В это бесконечно долгое, остановившееся мгновение Баринов понял, что вся его жизнь будет такова — исполнена безвыходных, счастливых и невыносимых ситуаций, невыполнимых условий, невозможных выборов, — и он принял эту жизнь. Он понял, что никогда не сможет бросить девушку, гремящую посудой на кухне, и никуда не уедет из квартиры на третьем этаже, и вечно будет мучиться и метаться, но жизнь его будет время от времени за все вознаграждать. Вся полнота жизни была внятна ему. Он понимал и то, что ему на роду написана та, другая, что после всего приснившегося ее не может не быть, но и Ирка написана ему на роду, и бросить ее он не в силах, и Дунского он спасет, примирив все, все приняв на себя, сделав для этого что угодно — занявшись фатумологией, найдя единственный ключик, все повернув, как надо, — ведь мир сиял такой мягкой, такой милосердной гармонией, что в нем не могло не существовать спасительного для всех решения.

Ирка пришла и позвала его завтракать.

5

— Ладно, — сказал старик, — все понятно.

Баринов молчал. Телефон старика ему достал Щербанов, всеми правдами-неправдами, через двадцать пятые руки, через коллег, любовниц и великую солидарность журналистов. Старик стоял у истоков фатумологии и, брезгуя прикладными делами, смыслил в теории.

— Вашим случаем я заниматься не буду, — быстро говорил старик, стоя спиной к Баринову и роясь в секретере. — Я слово себе дал не практиковать, потому что любое вмешательство в работу судьбы лично мне глубоко противно. Эти ребята играют с огнем, я их давно предупреждал, но ведь и насчет атомного ядра кто-то там предупреждал Резерфорда. В общем, практических советов я не даю, но литературу я вам дам, — просто потому, что никогда не начинаю первым, но раз они уже успели навредить, мой долг — посильно это исправить. У вас может получиться, может не получиться, но тогда это будет строго имманентно вашей судьбе, а пока идет игра втемную, фатумология заборного тона…

Старик был неопрятен, неприветлив, болтлив.

— Я не знаю и знать не хочу, с кем вы имели дело, — говорил он, расхаживая по комнатенке. — Видимо, школа Михайлова. Адрес вы, конечно, назвать откажетесь, да я и сам не захочу знать. Нагнали они на вас страху, нечего сказать, да и то — поди представь кого другого на вашем месте… В общем, берите.
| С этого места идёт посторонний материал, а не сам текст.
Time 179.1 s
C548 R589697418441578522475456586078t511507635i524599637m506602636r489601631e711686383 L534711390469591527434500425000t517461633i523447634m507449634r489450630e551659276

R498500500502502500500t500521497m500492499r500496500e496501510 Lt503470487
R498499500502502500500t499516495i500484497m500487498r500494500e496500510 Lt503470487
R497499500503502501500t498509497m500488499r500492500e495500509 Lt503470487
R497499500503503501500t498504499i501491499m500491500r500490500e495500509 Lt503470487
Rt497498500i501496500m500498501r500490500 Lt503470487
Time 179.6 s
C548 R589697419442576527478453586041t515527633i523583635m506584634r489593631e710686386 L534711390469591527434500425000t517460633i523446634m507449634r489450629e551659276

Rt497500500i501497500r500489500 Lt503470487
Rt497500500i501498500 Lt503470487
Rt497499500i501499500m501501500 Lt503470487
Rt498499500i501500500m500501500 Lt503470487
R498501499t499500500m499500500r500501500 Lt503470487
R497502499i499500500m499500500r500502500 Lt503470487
Принесете через неделю, вам должно хватить. Если вам покажется, что это все теория и к практике не имеет никакого отношения, — ничего не получится. Если сумеете сделать выводы — может быть, найдете варианты. Почему, кстати, вы не хотите еще раз пойти к нему?

— Он мне уже все сказал, — ответил Баринов. — Я думал, вы больше знаете.

— Конечно, знаю, — сказал старик. — Знаю, что судьба умнее нас, и она бы сама распорядилась. Имманентность — второе следствие, первый подпункт — предусматривает, что каждый получает столько, сколько может вынести. Тут, конечно, терминологические трудности, и я лично с этой формулировкой не согласен, — звучит жестоко, — но суть верна, и, ежели бы жизнь вашего друга была в настоящей опасности, вы могли бы почувствовать это заранее. Судьба, друг мой, она все предусматривает. Весьма возможно, что у вас было спасение, да он не заметил или говорить не захотел. Вы бы друга вашего отправили к тому специалисту, — он бы его, может, предупредил…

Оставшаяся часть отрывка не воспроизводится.